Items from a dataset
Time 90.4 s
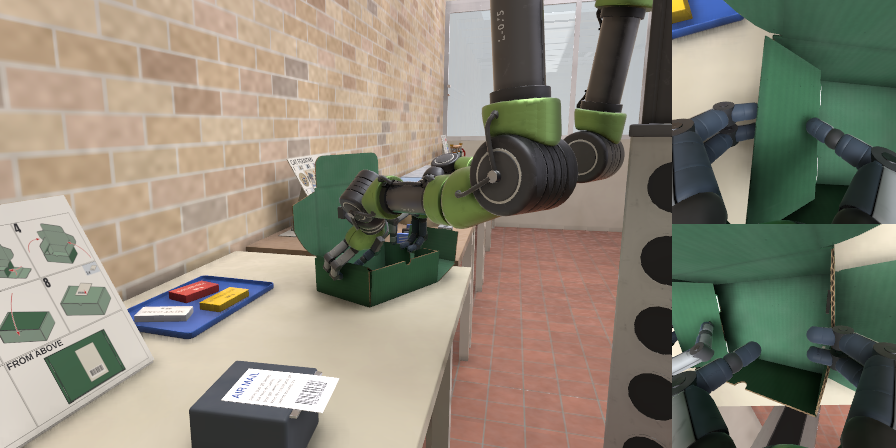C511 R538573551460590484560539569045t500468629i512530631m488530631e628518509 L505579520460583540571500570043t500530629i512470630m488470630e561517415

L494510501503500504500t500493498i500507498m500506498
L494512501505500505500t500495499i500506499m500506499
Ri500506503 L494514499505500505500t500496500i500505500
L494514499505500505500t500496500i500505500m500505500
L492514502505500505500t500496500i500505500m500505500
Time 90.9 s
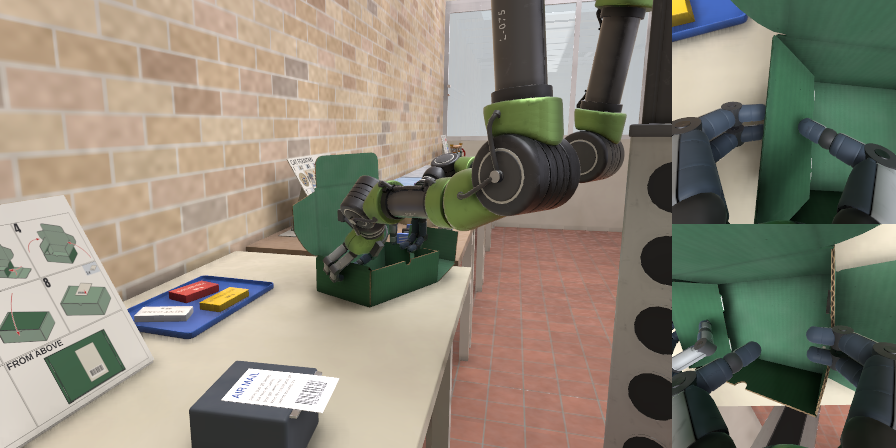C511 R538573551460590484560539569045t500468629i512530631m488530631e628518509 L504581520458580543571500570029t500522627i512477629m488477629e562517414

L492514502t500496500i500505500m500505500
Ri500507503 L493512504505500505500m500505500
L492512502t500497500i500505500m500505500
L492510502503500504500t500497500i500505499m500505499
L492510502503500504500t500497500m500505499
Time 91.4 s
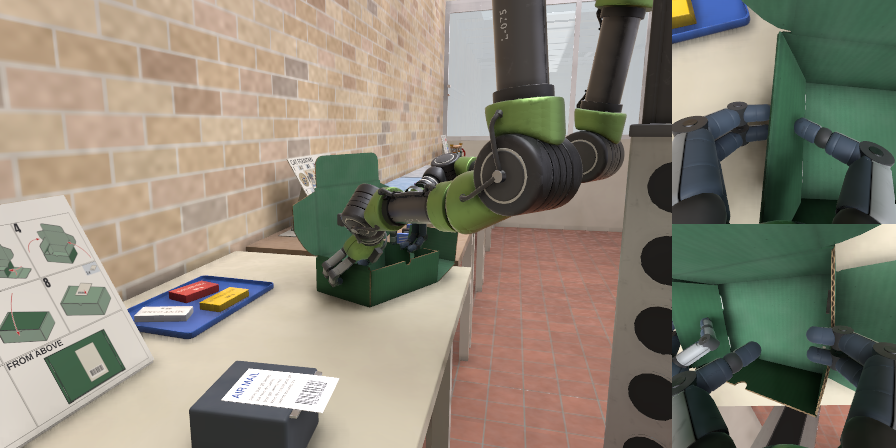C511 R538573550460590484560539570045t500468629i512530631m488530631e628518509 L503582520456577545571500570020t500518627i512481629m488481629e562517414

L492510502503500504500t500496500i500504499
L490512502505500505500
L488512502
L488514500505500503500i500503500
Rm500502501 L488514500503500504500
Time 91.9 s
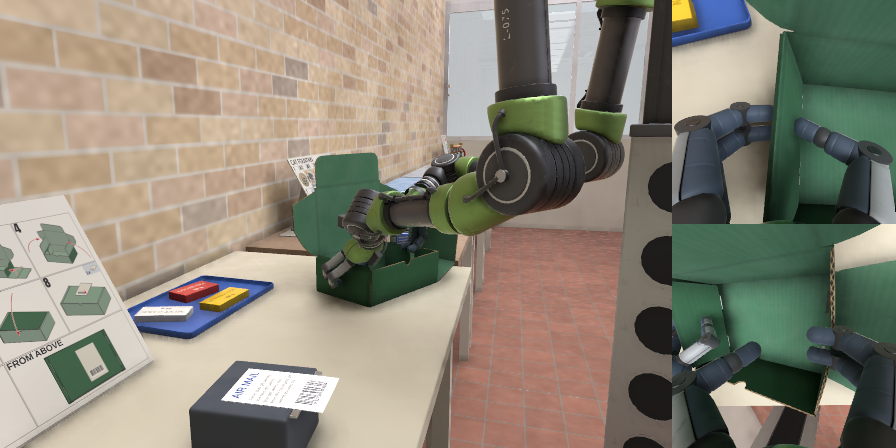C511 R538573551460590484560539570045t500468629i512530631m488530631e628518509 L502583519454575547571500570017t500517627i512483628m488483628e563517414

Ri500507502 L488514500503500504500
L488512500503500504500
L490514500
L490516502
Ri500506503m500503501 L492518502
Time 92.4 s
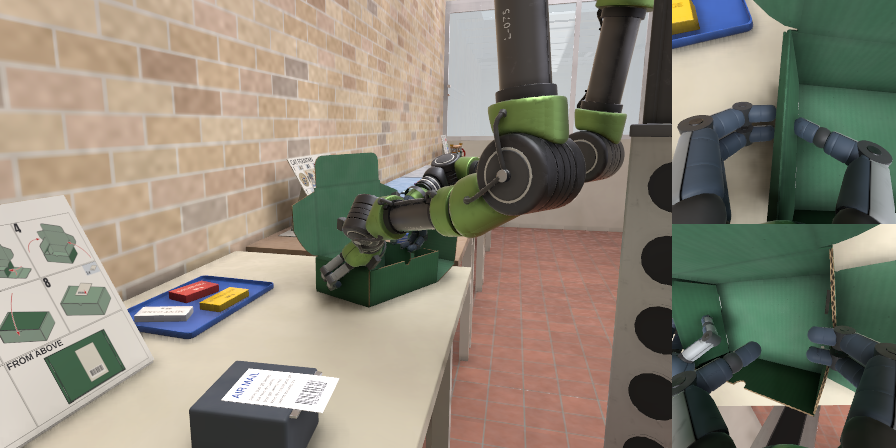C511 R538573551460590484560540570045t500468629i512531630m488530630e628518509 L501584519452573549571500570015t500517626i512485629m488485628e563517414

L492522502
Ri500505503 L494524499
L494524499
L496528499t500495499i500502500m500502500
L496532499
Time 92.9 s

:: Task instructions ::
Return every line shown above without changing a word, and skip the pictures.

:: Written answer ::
Time 90.4 s
C511 R538573551460590484560539569045t500468629i512530631m488530631e628518509 L505579520460583540571500570043t500530629i512470630m488470630e561517415

L494510501503500504500t500493498i500507498m500506498
L494512501505500505500t500495499i500506499m500506499
Ri500506503 L494514499505500505500t500496500i500505500
L494514499505500505500t500496500i500505500m500505500
L492514502505500505500t500496500i500505500m500505500
Time 90.9 s
C511 R538573551460590484560539569045t500468629i512530631m488530631e628518509 L504581520458580543571500570029t500522627i512477629m488477629e562517414

L492514502t500496500i500505500m500505500
Ri500507503 L493512504505500505500m500505500
L492512502t500497500i500505500m500505500
L492510502503500504500t500497500i500505499m500505499
L492510502503500504500t500497500m500505499
Time 91.4 s
C511 R538573550460590484560539570045t500468629i512530631m488530631e628518509 L503582520456577545571500570020t500518627i512481629m488481629e562517414

L492510502503500504500t500496500i500504499
L490512502505500505500
L488512502
L488514500505500503500i500503500
Rm500502501 L488514500503500504500
Time 91.9 s
C511 R538573551460590484560539570045t500468629i512530631m488530631e628518509 L502583519454575547571500570017t500517627i512483628m488483628e563517414

Ri500507502 L488514500503500504500
L488512500503500504500
L490514500
L490516502
Ri500506503m500503501 L492518502
Time 92.4 s
C511 R538573551460590484560540570045t500468629i512531630m488530630e628518509 L501584519452573549571500570015t500517626i512485629m488485628e563517414

L492522502
Ri500505503 L494524499
L494524499
L496528499t500495499i500502500m500502500
L496532499
Time 92.9 s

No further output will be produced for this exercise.